A mulher, Flo Horn, estava semi­consciente em cima de um colchão in­suflável na sala de jantar de Jay. O ma­rido, Mike, estava ao seu lado. Flo, Mike e Patty Goodwine estavam na casa de Patty quando a casa colapsou para dentro do rio. Mike caiu para dentro de água e aterrou num banco de areia a cerca de 400 metros de distância. Patty, uma viúva de 60 anos com esclerose múltipla, não tinha sido avistada.

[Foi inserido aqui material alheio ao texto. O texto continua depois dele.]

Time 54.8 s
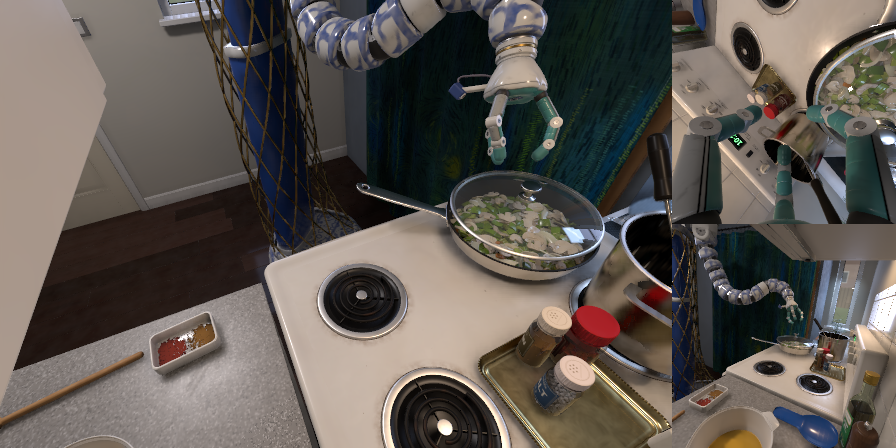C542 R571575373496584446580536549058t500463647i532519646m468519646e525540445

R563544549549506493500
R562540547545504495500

Tim observou a perna de Flo. É uma das piores fraturas que já viu. Ainda as­sim, Flo não parecia estar em choque. Tim foi procurar um paramédico. A estrada passa num borrão e ele travou junto ao sítio onde Jenica Butts estava.

«Jenica, temos de ir!», gritou en­quanto batia à porta da frente.

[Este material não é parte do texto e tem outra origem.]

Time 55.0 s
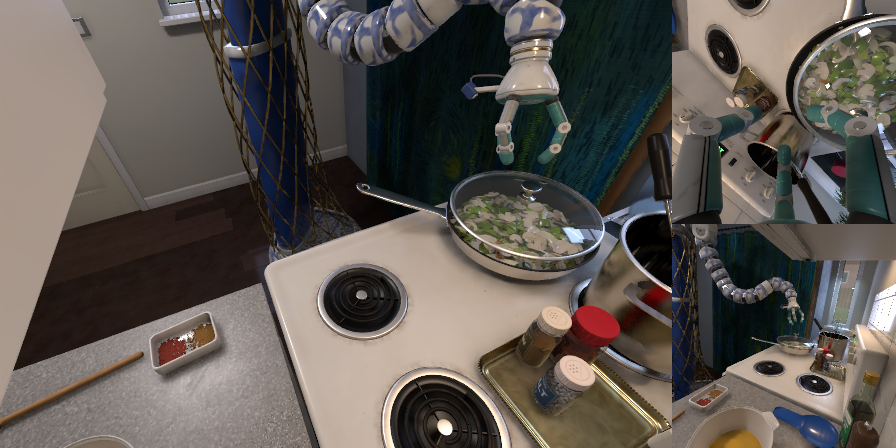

Tim regressou à pickup momentos depois, com Jenica atrás no seu carro. Quando chegaram, Jenica estabilizou a perna de Flo. Tim pediu por rádio uma evacuação médica. Há Black Hawks da Guarda Nacional disponíveis, mas Tim não tinha a certeza de onde estabele­cer uma zona de aterragem. Um vizi­nho, Chris Turner, sugeriu a estrada. Chris passou cinco anos no exército e ajudou a aterrar Black Hawks. Tim pediu emprestada alguma tinta rosa da garagem de Jay e depois correram para a estrada. Chris fez um retângulo na estrada e escreveu «LZ» nos dois extremos.

 

QUASE CINCO HORAS depois de ele chegar, o UH-60 Black Hawk desceu sobre a estrada. Tim, Jenica e mais dois meteram Flo no helicóptero. O Black Hawk ergueu-se acima das paredes do vale e desapareceu. Nessa noite, a chuva diminuiu consideravelmente. Joyce, apanhada junto de um rail acima da casa de Evelyn, foi levada num veículo todo-o-terreno no dia seguinte. A avó de Wesley foi pouco depois. Três dias depois de o rio obliterar a sua comuni­dade, Tim e Pam são retirados. Voltarão a casa dois meses e meio depois.

 

O MUNICÍPIO DE LARIMER sofreu a destruição ou dano de 417 estrutu­ras e duas mortes. Evelyn Starner e Patty Goodwine. O corpo de Evelyn foi descoberto numa margem oito dias depois de desaparecer. O corpo de Patty foi encontrado num campo de detritos da cheia a 8 de outubro. O Departamento de Bombeiros Volun­tários de Big Thompson Canyon deu a Tim a sua Medalha de Valor – a mais elevada honra do departamento – por salvar 125 residentes, quer por evacu­ações, quer por levá-los para terreno mais elevado.

 

HÁ UMA FITA VERDE e amarela atada ao ulmeiro onde Wesley tirou Flo das águas. É uma das poucas coisas que as pessoas em torno de Cedar Cove não querem esquecer daquela terrível se­mana. Wesley está no relvado. «Não pensei que tivesse aquilo em mim», diz. «Nunca me vi dessa maneira.»

 

NUMA NOITE na primavera passada, Joyce Kilmer acordou com o som de árvores a cair. Saltou para fora da cama na sua casa arrendada à saída de Loveland, mas está demasiado es­curo para ver o que está a acontecer. De manhã acordou e caminhou pela madrugada, ao longo do caminho que leva à casa. As árvores ainda estão de pé.

Tem a certeza de que não sonhou. Era demasiado real. O som de ramos partidos, o medo. Depois de uns mo­mentos, voltou para dentro.